Adding to the hubbub, imported
cherries and domestic cherries in China are sold under different names, leading
to confusion over which fruit exactly was implicated in the virus scare. Chinese
farmers have long grown bright red and yellow cherry varieties called yingtao.
Imported jumbo dark-purple cherries are sold instead as chelizi, an
approximation of the English word “cherries.”
So many people asked if the two
fruits were the same or different that experts were brought in to explain.
[Can
you raise prices after a pandemic? China’s purveyors of hot pot test the
waters.]
“There actually isn’t any essential
difference between domestic yingtao and imported chelizi, aside from some
difference in taste,” Yang Jie, honorary chairman of the China Fruit Marketing
Association’s cherries division, told the state-run National Business Daily.
The term “cherry freedom” entered
popular use in 2018 as part of a tongue-in-cheek hierarchy of financial
security circulated among Chinese millennials. At the top was “house freedom,”
the ability to purchase a house, something far out of reach for many young
people.
At the bottom was “latiao freedom,”
or “spicy sticks freedom,” referring to a cheap snack of fiery fried dough
strips popular among penny-pinching students.
In between were other degrees of
freedom, including “Starbucks freedom” and “car freedom.” More than these
others, cherry freedom has captured the public imagination.
As cherry prices plummeted, Chile’s
Foreign Ministry and the Chilean Fruit Exporters Association sponsored a
$1.5 million advertising campaign across China to mitigate the damage. Cherries are serious business
for Chile, the world’s largest cherry exporter, with last
year’s sales to China worth $1.6 billion.
One ad showed a family gathered to
play mah-jongg with a basin full of cherries ready for snacking. Another showed
a bouquet not of roses but of individually wrapped cherries.

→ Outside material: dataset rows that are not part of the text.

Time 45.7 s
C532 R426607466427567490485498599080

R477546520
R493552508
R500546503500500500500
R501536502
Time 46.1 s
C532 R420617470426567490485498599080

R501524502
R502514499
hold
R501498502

The campaign included testimonials
by Chinese food-safety experts on state television, the Chilean export group
said in late January.
“For consumers, imported fruits
usually won’t cause infection,” Feng Zijian, deputy director of the Chinese
Center for Disease Control and Prevention, told state broadcaster CCTV. “After
washing it with water, you can eat it without fear.”

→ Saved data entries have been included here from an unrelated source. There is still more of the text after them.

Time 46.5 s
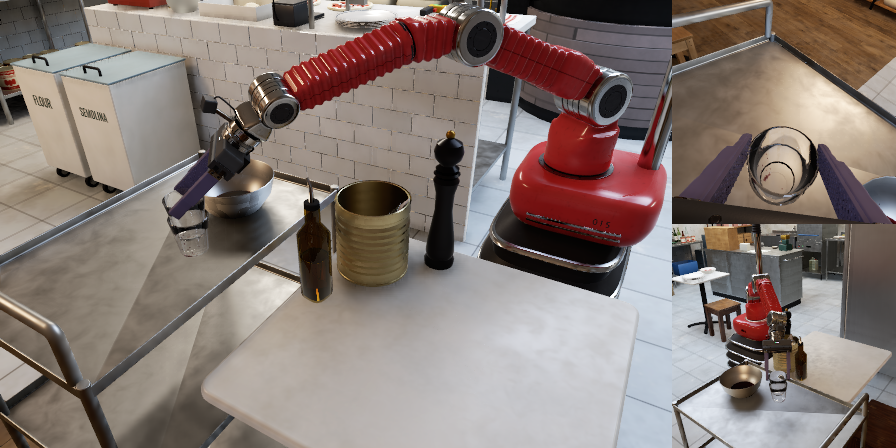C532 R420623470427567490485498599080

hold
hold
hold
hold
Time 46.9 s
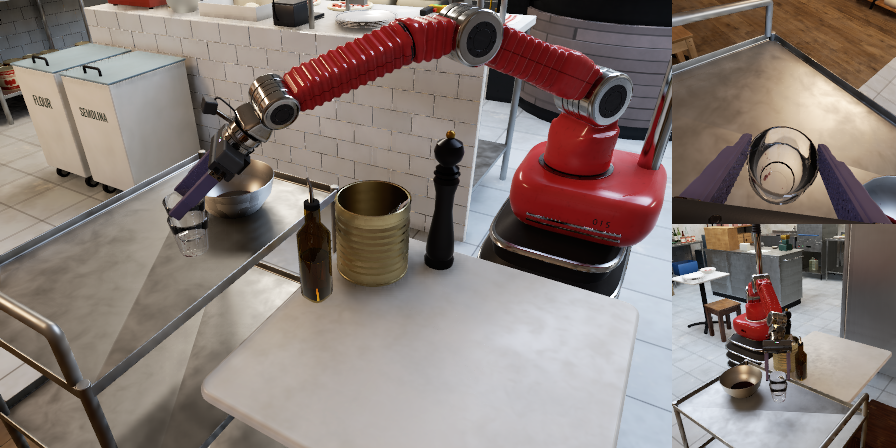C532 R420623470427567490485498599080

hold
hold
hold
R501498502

Gu, the Beijing resident, said that
imported cherries were sweet, jumbo-size and had a nice color but that the
taste was not always as complex as tart domestic cherries. He said what he
really wished for was durian freedom. The pungent tropical delicacy remains the
priciest fruit in stores.
“I think a lot of people are trying
to be trendy,” he said. “If not for the discounts, I wouldn’t necessarily go to
buy chelizi, because they are not something you need in your everyday life.”